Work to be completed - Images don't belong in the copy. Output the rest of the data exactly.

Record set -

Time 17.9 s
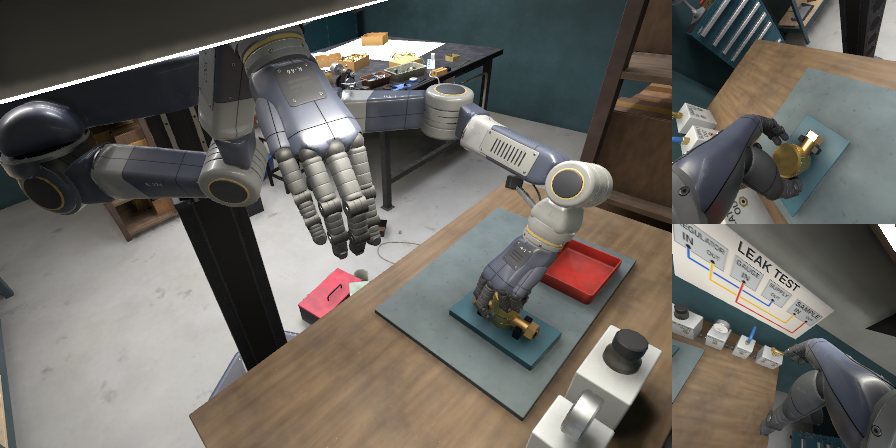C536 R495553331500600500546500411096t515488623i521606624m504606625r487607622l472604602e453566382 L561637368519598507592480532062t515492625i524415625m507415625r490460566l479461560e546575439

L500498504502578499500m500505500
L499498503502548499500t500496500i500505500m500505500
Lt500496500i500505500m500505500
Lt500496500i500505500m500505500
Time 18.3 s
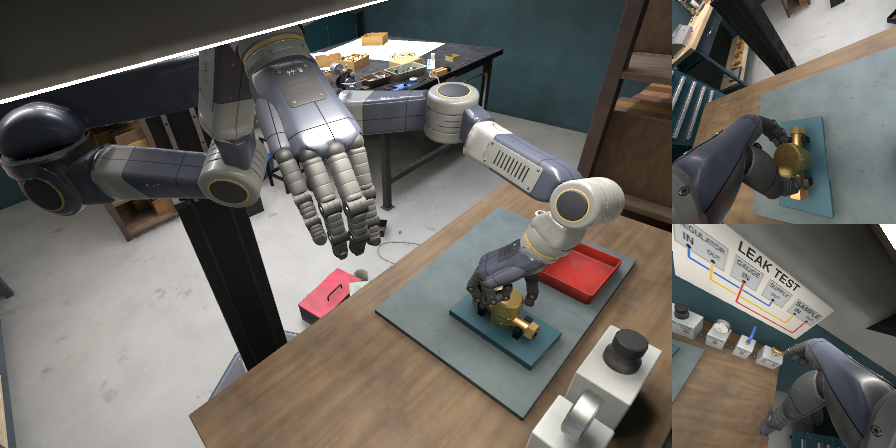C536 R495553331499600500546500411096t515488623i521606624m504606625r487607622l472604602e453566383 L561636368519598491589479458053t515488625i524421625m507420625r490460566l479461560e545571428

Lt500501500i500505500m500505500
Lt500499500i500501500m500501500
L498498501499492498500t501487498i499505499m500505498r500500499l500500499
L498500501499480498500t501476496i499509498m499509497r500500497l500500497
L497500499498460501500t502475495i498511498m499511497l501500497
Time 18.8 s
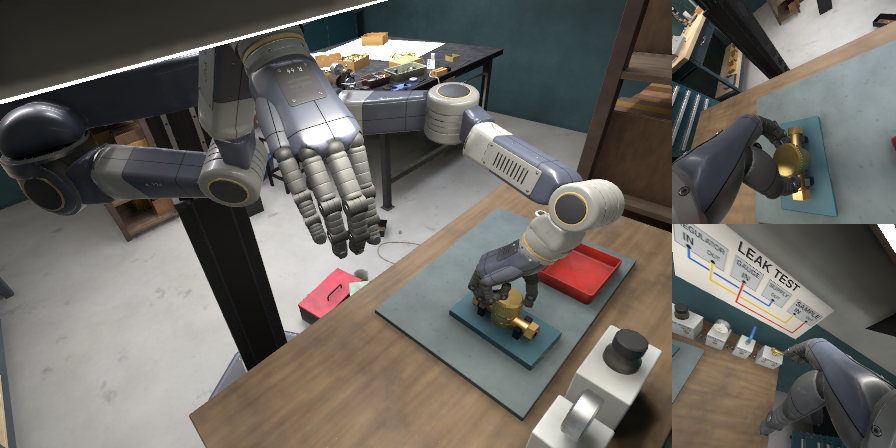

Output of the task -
Time 17.9 s
C536 R495553331500600500546500411096t515488623i521606624m504606625r487607622l472604602e453566382 L561637368519598507592480532062t515492625i524415625m507415625r490460566l479461560e546575439

L500498504502578499500m500505500
L499498503502548499500t500496500i500505500m500505500
Lt500496500i500505500m500505500
Lt500496500i500505500m500505500
Time 18.3 s
C536 R495553331499600500546500411096t515488623i521606624m504606625r487607622l472604602e453566383 L561636368519598491589479458053t515488625i524421625m507420625r490460566l479461560e545571428

Lt500501500i500505500m500505500
Lt500499500i500501500m500501500
L498498501499492498500t501487498i499505499m500505498r500500499l500500499
L498500501499480498500t501476496i499509498m499509497r500500497l500500497
L497500499498460501500t502475495i498511498m499511497l501500497
Time 18.8 s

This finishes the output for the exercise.